A total of 24,081 BM mononuclear immune cells from 19 samples (4 healthy donor, 8 AML, and 7 B-ALL) was characterized using single cell mRNA sequencing. (A) Uniform manifold approximation and projection (UMAP) plot with 29 distinct cell populations determined by unsupervised clustering (T, T cells; NK, NK cells; B, B cells; EP, erythroid progenitor cells; HSC, hematopoietic stem cells). (B) UMAP plot distinguishing cells by disease state.

Figure 10. Single cell transcriptome analysis of BM mononuclear cells in childhood B-ALL and AML.

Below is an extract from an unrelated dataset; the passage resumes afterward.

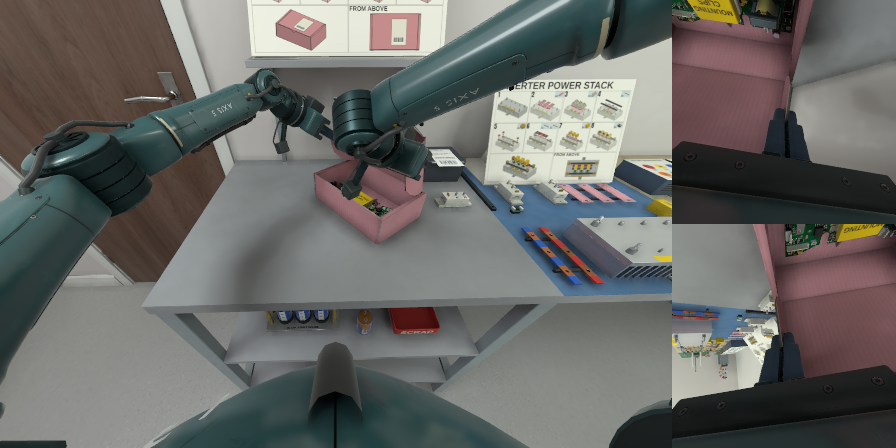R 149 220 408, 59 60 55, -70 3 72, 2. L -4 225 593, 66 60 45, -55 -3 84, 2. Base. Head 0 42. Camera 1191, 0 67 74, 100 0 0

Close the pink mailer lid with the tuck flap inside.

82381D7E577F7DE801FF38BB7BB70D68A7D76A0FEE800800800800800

A total of 24,081 BM mononuclear immune cells from 19 samples (4 healthy donor, 8 AML, and 7 B-ALL) were characterized using single cell mRNA sequencing. (A) Volcano plot of differential gene expression between T cell cluster T1 (naive/stem like enriched in HD) and T cell cluster T2 (effector-like enriched in malignancy). Adjusted P value (p_val_adj) corresponds to Wilcoxon rank-sum test with Bonferroni’s correction. Positive log-fold change (avg_logFC) corresponds to higher expression in T1 relative to T2. (B) Cells in each T/NK cell cluster as a percentage of total T/NK cells by disease state. (C) Distribution of T cells in cluster T1 and T2 in B-ALL patients based on NCI disease risk (standard risk; high risk). (D) Expression of granzyme (GZMA) and perforin (PRF1) in NK cells from healthy donors (HD) and AML patients (AML). *P < 0.01, **P < 0.0001 by Wilcoxon rank-sum test with Bonferroni’s correction. (E) Volcano plot of genes differently regulated between tumor cells from patients with T cells enriched for naive/stem like phenotype (T1 T cells) versus tumor cells from B-ALL patients with BM enriched for terminally differentiated effector T cells or T2 cluster.